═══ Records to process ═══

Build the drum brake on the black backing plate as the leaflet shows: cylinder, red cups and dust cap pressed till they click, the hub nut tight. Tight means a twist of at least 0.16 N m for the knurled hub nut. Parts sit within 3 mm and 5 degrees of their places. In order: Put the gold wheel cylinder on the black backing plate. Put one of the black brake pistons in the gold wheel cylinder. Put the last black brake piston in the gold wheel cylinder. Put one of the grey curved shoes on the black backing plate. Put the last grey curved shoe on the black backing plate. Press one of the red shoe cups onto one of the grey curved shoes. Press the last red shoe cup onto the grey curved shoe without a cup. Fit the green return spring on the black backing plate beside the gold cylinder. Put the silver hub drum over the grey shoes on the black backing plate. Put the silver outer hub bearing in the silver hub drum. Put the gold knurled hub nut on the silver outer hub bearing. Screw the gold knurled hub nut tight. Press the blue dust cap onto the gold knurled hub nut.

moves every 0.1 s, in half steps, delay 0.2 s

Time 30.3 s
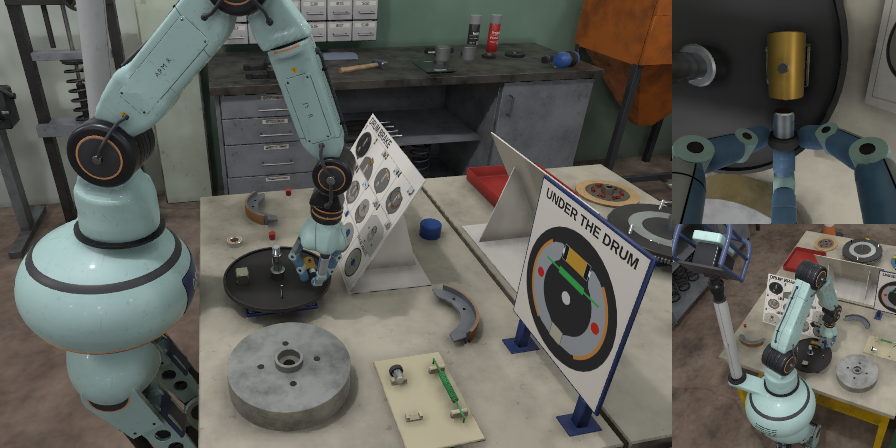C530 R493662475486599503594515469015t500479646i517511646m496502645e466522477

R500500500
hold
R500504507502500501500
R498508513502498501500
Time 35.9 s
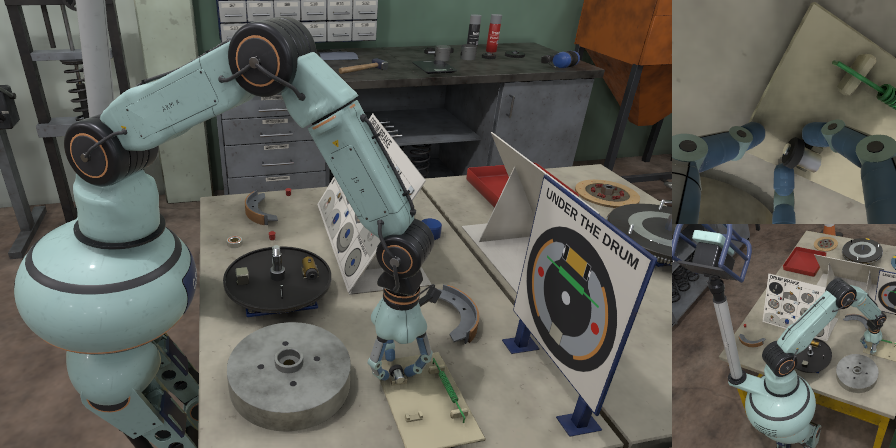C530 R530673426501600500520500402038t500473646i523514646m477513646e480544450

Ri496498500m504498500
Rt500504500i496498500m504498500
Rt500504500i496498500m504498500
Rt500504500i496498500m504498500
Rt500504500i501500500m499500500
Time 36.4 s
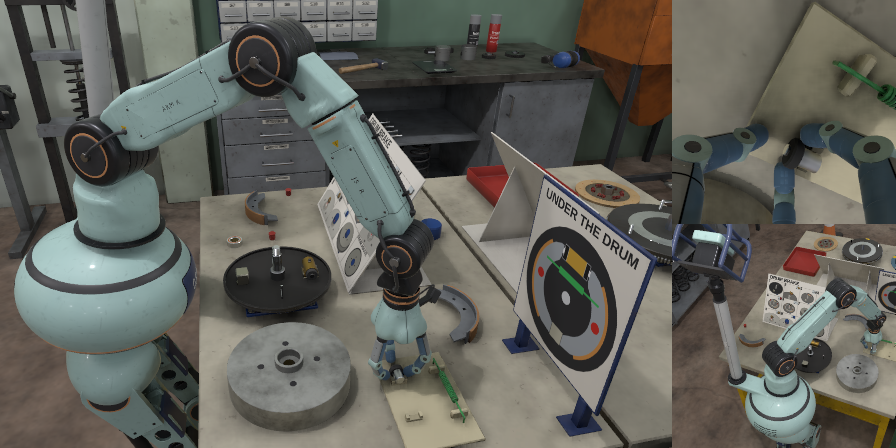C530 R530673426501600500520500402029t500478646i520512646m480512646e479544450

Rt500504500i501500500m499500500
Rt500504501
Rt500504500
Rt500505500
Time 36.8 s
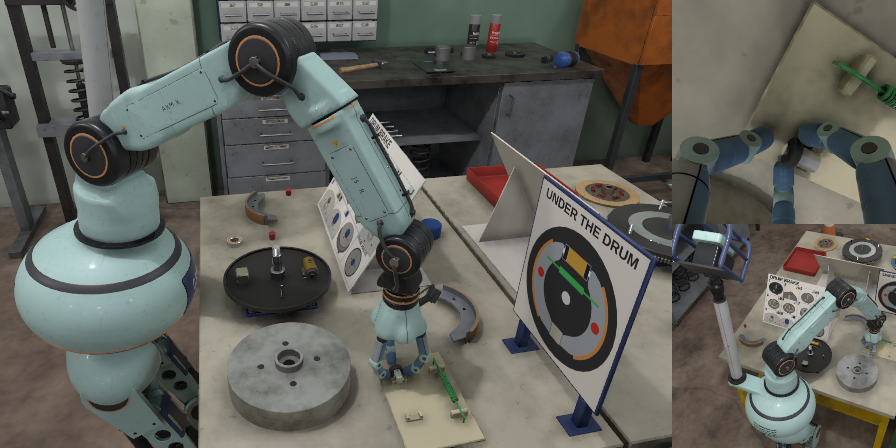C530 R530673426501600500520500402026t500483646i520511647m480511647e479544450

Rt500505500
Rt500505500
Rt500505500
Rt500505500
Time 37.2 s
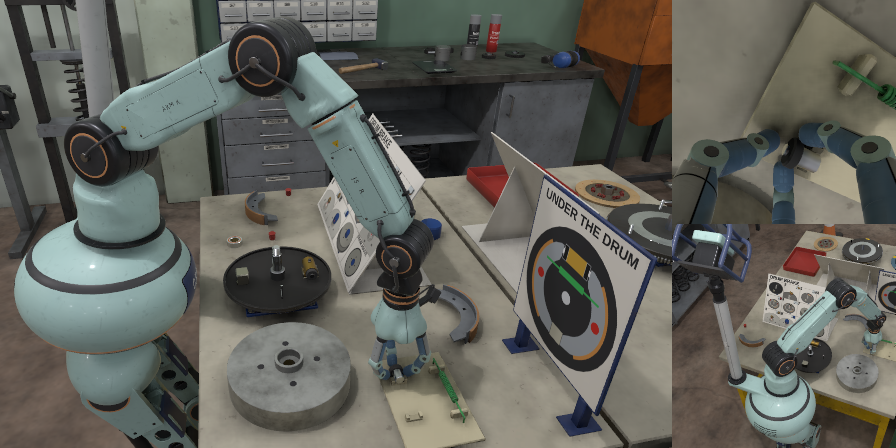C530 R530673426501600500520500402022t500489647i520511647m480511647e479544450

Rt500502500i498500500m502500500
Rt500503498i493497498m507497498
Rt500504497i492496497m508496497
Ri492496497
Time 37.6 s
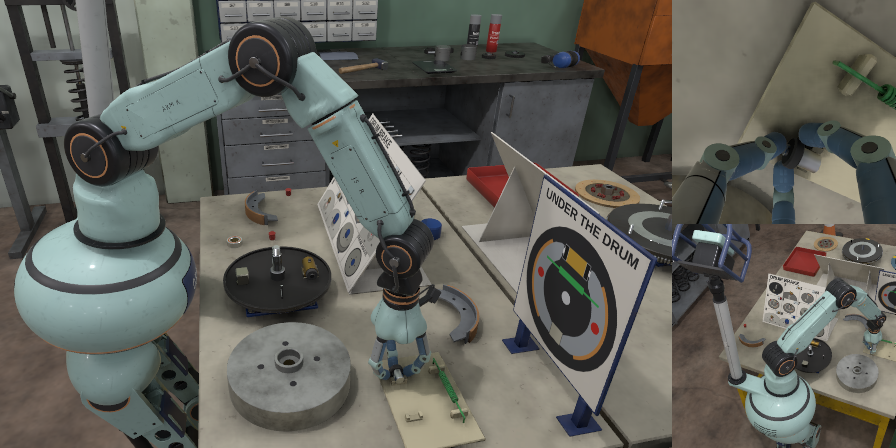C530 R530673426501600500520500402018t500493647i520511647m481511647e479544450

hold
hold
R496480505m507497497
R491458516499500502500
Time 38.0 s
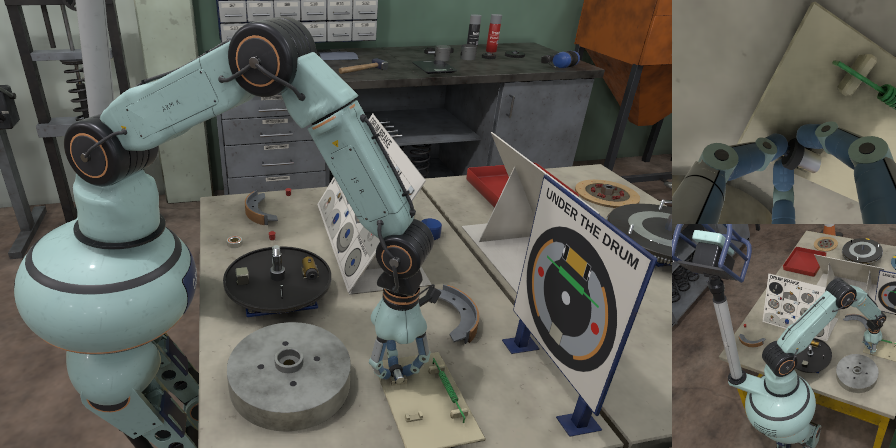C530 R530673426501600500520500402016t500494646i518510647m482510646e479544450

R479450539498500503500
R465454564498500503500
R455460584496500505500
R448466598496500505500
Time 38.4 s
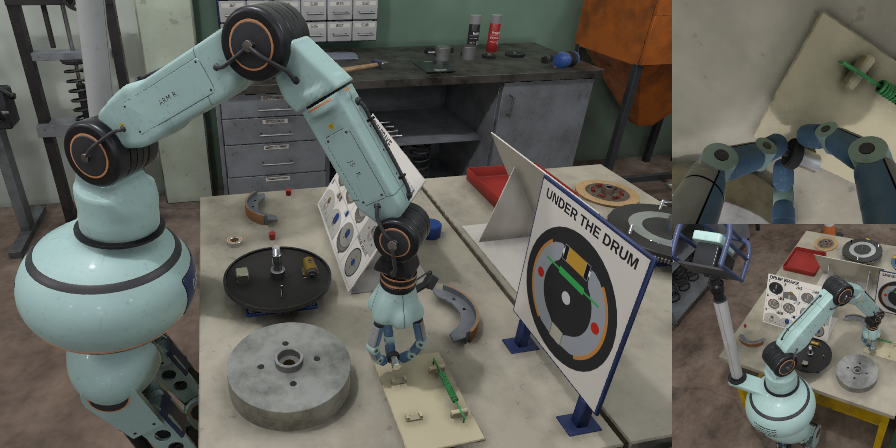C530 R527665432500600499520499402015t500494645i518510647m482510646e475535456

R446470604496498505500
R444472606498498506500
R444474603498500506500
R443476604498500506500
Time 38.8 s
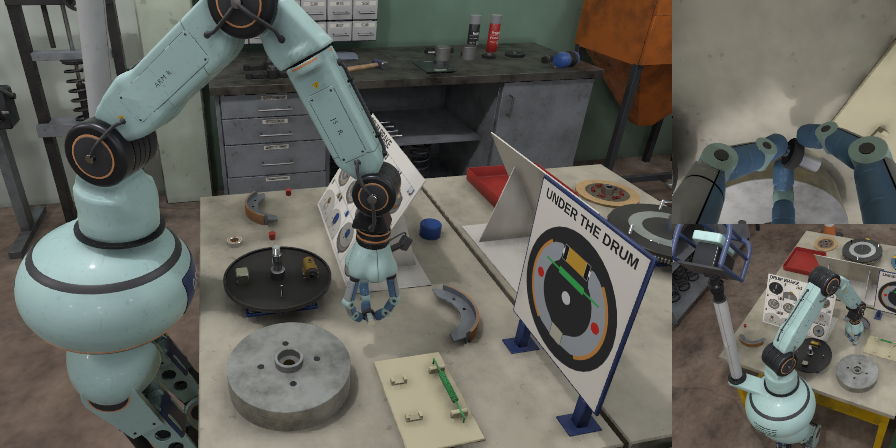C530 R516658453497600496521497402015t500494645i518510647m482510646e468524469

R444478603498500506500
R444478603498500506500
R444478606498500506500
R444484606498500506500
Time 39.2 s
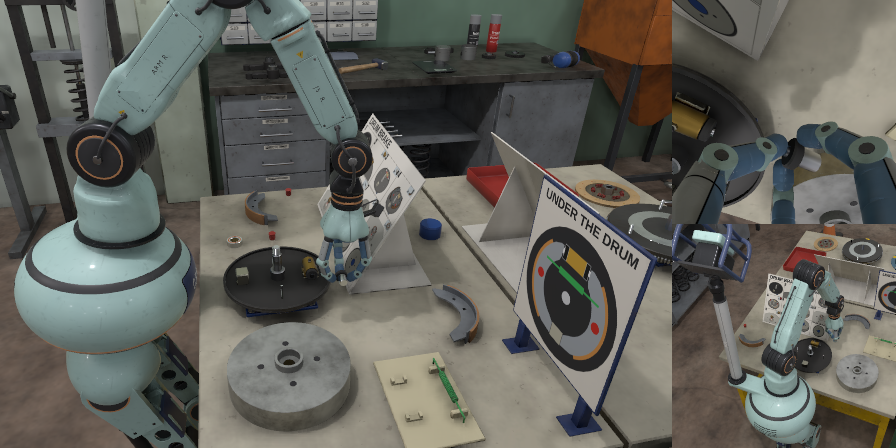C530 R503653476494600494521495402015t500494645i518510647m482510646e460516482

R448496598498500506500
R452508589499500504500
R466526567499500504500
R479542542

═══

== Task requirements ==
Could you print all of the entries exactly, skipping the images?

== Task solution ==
Build the drum brake on the black backing plate as the leaflet shows: cylinder, red cups and dust cap pressed till they click, the hub nut tight. Tight means a twist of at least 0.16 N m for the knurled hub nut. Parts sit within 3 mm and 5 degrees of their places. In order: Put the gold wheel cylinder on the black backing plate. Put one of the black brake pistons in the gold wheel cylinder. Put the last black brake piston in the gold wheel cylinder. Put one of the grey curved shoes on the black backing plate. Put the last grey curved shoe on the black backing plate. Press one of the red shoe cups onto one of the grey curved shoes. Press the last red shoe cup onto the grey curved shoe without a cup. Fit the green return spring on the black backing plate beside the gold cylinder. Put the silver hub drum over the grey shoes on the black backing plate. Put the silver outer hub bearing in the silver hub drum. Put the gold knurled hub nut on the silver outer hub bearing. Screw the gold knurled hub nut tight. Press the blue dust cap onto the gold knurled hub nut.

moves every 0.1 s, in half steps, delay 0.2 s

Time 30.3 s
C530 R493662475486599503594515469015t500479646i517511646m496502645e466522477

R500500500
hold
R500504507502500501500
R498508513502498501500
Time 35.9 s
C530 R530673426501600500520500402038t500473646i523514646m477513646e480544450

Ri496498500m504498500
Rt500504500i496498500m504498500
Rt500504500i496498500m504498500
Rt500504500i496498500m504498500
Rt500504500i501500500m499500500
Time 36.4 s
C530 R530673426501600500520500402029t500478646i520512646m480512646e479544450

Rt500504500i501500500m499500500
Rt500504501
Rt500504500
Rt500505500
Time 36.8 s
C530 R530673426501600500520500402026t500483646i520511647m480511647e479544450

Rt500505500
Rt500505500
Rt500505500
Rt500505500
Time 37.2 s
C530 R530673426501600500520500402022t500489647i520511647m480511647e479544450

Rt500502500i498500500m502500500
Rt500503498i493497498m507497498
Rt500504497i492496497m508496497
Ri492496497
Time 37.6 s
C530 R530673426501600500520500402018t500493647i520511647m481511647e479544450

hold
hold
R496480505m507497497
R491458516499500502500
Time 38.0 s
C530 R530673426501600500520500402016t500494646i518510647m482510646e479544450

R479450539498500503500
R465454564498500503500
R455460584496500505500
R448466598496500505500
Time 38.4 s
C530 R527665432500600499520499402015t500494645i518510647m482510646e475535456

R446470604496498505500
R444472606498498506500
R444474603498500506500
R443476604498500506500
Time 38.8 s
C530 R516658453497600496521497402015t500494645i518510647m482510646e468524469

R444478603498500506500
R444478603498500506500
R444478606498500506500
R444484606498500506500
Time 39.2 s
C530 R503653476494600494521495402015t500494645i518510647m482510646e460516482

R448496598498500506500
R452508589499500504500
R466526567499500504500
R479542542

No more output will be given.